When you think about the rough draft of a civil war we’ve been engaged in, we’re all veterans today. With obvious, horrendous exceptions, including the hundreds of thousands fallen to the pandemic, it’s been a bloodless conflict compared to the wars of the past. In fact, even as the War Between the States was being fought, Dostoevsky’s Underground Man was “ready to deny the evidence of his senses only to justify his logic…. Only look about you: blood is being spilt in streams, and in the merriest way, as though it were champagne. Take the whole of the nineteenth century … Take Napoleon … Take North America — the eternal union. And through the development of this many-sidedness man may come to finding enjoyment in bloodshed. In fact, this has already happened to him. Have you noticed that it is the most civilized gentlemen who have been the subtlest slaughterers?”

So is it any wonder that Notes from Underground is the single work that inspired Joseph Frank to embark on his epic biographical voyage on “strange seas” of Dostoevsky when he was teaching at Princeton? In the foreword to Frank’s Lectures on Dostoevsky (Princeton Univ. Press $22.95), Robin Feuer Miller singles out Frank’s “fascination with the Notes as one of the primary intellectual underpinnings of his monumental five-volume biography.” Miller goes on to quote Frank on how often Notes is “cited as a key text revelatory of the hidden depth of the sensibility of our time…. No book or essay dealing with the precarious situation of modern man would be complete without some allusion to Dostoevsky’s explosive figure.” After observing how “the most important cultural developments of the present century … have claimed the underground man as their own,” or else have been “linked with him by zealous interpreters,” Frank adds a proviso that rings loud and clear in 2020, “that when he has not been hailed as a prophetic anticipation, he has been held up to exhibition as a luridly repulsive warning.”

“The Will of the People”

Despite Repeated Warnings,” the title of the longest and most musically ambitious piece on Paul McCartney’s 2018 album Egypt Station, still resonates today. In the liner notes claiming that climate change is the song’s subject, McCartney doesn’t name “the person symbolic of certain politicians” who calls global warming “a hoax,” but there’s a hint in the first lines (“Despite repeated warnings / Of dangers up ahead / The captain won’t be listening to what’s been said”), and the hint is unmistakably there in the upbeat call to arms: “How can we stop him / Grab the key and lock him up / If we can do it / We can save the day.” McCartney imagines the Titanic and “a mad daft captain” who knows the iceberg’s up ahead and plows right on anyway. The piece ends with a triumphant mutiny: “So we gather around him / Now the ropes that have bound him / Prove that he should have listened / To the will of the people.” The last lines are repeated in a rousing call to resistance, “It’s the will of the people.”

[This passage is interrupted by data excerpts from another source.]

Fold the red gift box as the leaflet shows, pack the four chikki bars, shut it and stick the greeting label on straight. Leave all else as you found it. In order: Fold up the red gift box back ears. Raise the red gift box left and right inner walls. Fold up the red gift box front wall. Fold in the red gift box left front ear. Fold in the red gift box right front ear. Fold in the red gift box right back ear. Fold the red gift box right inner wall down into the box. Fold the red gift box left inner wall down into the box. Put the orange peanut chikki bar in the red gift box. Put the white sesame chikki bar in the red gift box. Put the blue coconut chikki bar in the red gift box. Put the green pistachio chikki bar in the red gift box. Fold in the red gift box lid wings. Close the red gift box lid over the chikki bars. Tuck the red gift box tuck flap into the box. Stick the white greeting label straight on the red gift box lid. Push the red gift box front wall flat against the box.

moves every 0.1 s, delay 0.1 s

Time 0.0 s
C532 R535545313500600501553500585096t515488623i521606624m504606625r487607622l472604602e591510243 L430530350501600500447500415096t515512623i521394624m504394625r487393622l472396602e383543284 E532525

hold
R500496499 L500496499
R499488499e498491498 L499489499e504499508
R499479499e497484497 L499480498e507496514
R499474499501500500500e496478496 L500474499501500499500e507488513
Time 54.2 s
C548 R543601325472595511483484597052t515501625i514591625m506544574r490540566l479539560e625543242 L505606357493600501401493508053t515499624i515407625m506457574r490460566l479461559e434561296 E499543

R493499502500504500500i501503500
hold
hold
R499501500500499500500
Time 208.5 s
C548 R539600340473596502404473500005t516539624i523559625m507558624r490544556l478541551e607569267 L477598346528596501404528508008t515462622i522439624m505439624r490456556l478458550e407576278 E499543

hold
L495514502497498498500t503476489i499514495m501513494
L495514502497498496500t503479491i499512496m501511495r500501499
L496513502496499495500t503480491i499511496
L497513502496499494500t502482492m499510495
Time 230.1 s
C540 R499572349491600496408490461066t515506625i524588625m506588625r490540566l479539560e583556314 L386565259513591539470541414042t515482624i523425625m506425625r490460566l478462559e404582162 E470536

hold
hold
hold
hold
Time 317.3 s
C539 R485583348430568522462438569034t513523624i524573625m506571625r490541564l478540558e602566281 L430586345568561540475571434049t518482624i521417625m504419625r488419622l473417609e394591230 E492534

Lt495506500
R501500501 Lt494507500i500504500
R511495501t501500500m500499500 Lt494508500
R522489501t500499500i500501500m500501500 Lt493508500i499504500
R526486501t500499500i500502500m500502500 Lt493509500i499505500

And it didn’t take a mutiny.

Joseph Frank’s original five-volume biography was abridged and condensed in a single paperback volume, Dostoevsky: A Writer in His Time (Princeton Univ. Press 2012), which I reviewed here on March 13, 2013, shortly after Frank’s death. Lectures on Dostoevsky was published in December 2019. I used the Constance Garnett translation of Notes from Underground. Dostoevsky was born on October 30, 1821, according to the Julian Calendar; November 11, according to the Gregorian.